O escritor e o autógrafo

Quando a mulher se afasta com o autógrafo e uma pergunta por fazer, que ele adivinha na expressão mas não incentiva, o escritor pensa que devia ser mais simpático. Depois o leitor seguinte aproxima-se e ele muda de ideias, como já fez tantas vezes, parece-lhe que assim é que está bem e assina, sem dedictória e sem conversa, só um rabisco e a data e o homem, desta vez um homem, são sempre menos mas ele ainda os tem como leitores, segue quase passo a passo o caminho da mulher antes dele e desaparece na multidão na larga entrada da livraria. O escritor acha que leva uma expressão indiferente. Talvez o livro afinal não lhe interese e lhe tenham encomendado o autógrafo. Tanto faz. 

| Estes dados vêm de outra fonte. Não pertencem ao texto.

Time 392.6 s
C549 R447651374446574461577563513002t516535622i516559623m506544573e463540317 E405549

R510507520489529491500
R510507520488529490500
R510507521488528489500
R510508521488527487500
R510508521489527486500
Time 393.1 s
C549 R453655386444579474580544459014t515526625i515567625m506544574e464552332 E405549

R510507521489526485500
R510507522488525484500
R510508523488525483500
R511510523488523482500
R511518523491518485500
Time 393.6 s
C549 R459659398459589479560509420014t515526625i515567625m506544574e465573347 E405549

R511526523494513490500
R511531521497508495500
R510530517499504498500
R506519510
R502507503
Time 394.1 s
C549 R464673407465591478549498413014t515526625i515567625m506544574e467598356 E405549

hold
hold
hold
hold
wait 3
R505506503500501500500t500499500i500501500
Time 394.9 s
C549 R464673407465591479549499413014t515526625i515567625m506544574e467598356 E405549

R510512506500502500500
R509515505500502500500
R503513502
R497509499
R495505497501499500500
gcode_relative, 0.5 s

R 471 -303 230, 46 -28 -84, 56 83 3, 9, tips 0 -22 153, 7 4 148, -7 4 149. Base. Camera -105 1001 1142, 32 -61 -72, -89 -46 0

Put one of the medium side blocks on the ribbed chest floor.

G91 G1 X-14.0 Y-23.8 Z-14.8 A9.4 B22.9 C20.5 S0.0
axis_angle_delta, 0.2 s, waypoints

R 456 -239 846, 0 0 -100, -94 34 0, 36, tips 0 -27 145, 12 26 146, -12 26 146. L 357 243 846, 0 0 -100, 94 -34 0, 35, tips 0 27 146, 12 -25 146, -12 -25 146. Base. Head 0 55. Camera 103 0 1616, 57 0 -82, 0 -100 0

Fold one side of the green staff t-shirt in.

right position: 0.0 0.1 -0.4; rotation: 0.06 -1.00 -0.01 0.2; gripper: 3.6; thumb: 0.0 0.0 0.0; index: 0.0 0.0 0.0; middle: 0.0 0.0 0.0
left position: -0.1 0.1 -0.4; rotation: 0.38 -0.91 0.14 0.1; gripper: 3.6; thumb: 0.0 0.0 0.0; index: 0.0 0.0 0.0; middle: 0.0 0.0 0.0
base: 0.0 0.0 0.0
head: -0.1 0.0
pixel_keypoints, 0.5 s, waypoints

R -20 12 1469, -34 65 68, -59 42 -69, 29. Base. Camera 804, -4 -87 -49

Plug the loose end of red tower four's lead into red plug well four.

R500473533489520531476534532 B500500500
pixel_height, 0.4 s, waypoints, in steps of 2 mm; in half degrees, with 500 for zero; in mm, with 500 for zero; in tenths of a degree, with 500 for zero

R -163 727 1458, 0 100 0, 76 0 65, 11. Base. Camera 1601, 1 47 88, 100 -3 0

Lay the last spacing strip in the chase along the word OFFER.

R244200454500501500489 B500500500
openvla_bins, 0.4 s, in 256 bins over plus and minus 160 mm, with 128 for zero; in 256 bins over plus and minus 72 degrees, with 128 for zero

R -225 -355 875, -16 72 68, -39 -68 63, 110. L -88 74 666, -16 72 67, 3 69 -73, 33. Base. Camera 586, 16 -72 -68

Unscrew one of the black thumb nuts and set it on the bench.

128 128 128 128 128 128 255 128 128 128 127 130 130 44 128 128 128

Assina assim vários volumes do seu último livro, em silêncio, como se não estivesse ali. Não está, pelo menos na totalidade, parte dele continua perpendicular à sua janela, sentado a ver a chuva cair em vez de escrever.  Outro livro pousa à sua frente e a mulher que o trouxe sorri-lhe, ele retribui porque o livro que ela trouxe não é o novo. É o seu primeiro. Fá-lo com parcimónia, porém, não quer que o leitor seguinte lhe exija o mesmo. Raramente olha para os rostos, em geral vê apenas as mãos, a maioria feminina e bem cuidada, unhas lacadas nas mais variadas cores, de quando em quando uma sem adornos, a espreitar de um punho de camisa de homem. Prefere essa aura de distância e indiferença, que o afastam da vulgaridade do mundo. Pensa que é melhor que pensem que o escritor vive num mundo aparte. Que não vai às compras e não usa a casa de banho. Que vive de letras, alcoól, escassas horas de sono, cigarros. Ele não fuma. Bebe um pouco, talvez, dorme muito mais do que devia, por vezes fora de horas.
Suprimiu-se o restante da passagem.